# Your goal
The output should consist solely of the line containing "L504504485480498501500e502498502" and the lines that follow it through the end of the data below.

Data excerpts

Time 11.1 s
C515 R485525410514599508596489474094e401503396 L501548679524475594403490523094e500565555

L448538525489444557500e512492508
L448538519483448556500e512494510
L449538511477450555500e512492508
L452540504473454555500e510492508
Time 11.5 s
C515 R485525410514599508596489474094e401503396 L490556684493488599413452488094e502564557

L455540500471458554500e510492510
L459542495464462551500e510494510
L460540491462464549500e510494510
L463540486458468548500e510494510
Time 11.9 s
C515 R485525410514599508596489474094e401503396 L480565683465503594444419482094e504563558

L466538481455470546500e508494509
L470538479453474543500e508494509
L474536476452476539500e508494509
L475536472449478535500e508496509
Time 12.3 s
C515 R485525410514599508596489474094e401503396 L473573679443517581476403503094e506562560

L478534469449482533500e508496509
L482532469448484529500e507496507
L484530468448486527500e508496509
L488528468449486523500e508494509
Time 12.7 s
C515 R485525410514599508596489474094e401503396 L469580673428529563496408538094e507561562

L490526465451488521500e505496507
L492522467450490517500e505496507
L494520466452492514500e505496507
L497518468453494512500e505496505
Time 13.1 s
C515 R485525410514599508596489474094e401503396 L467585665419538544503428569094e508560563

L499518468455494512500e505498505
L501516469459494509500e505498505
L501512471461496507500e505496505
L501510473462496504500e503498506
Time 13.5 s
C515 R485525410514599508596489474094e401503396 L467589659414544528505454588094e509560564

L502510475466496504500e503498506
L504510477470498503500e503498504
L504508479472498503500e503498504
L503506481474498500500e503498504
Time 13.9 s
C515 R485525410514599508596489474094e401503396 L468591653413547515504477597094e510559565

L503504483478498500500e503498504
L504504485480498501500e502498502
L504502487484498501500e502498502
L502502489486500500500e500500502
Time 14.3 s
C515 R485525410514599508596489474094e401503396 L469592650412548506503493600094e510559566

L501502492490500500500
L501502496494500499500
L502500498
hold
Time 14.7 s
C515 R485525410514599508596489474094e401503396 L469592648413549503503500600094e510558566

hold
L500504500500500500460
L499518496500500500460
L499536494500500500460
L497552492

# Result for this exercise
L504504485480498501500e502498502
L504502487484498501500e502498502
L502502489486500500500e500500502
Time 14.3 s
C515 R485525410514599508596489474094e401503396 L469592650412548506503493600094e510559566

L501502492490500500500
L501502496494500499500
L502500498
hold
Time 14.7 s
C515 R485525410514599508596489474094e401503396 L469592648413549503503500600094e510558566

hold
L500504500500500500460
L499518496500500500460
L499536494500500500460
L497552492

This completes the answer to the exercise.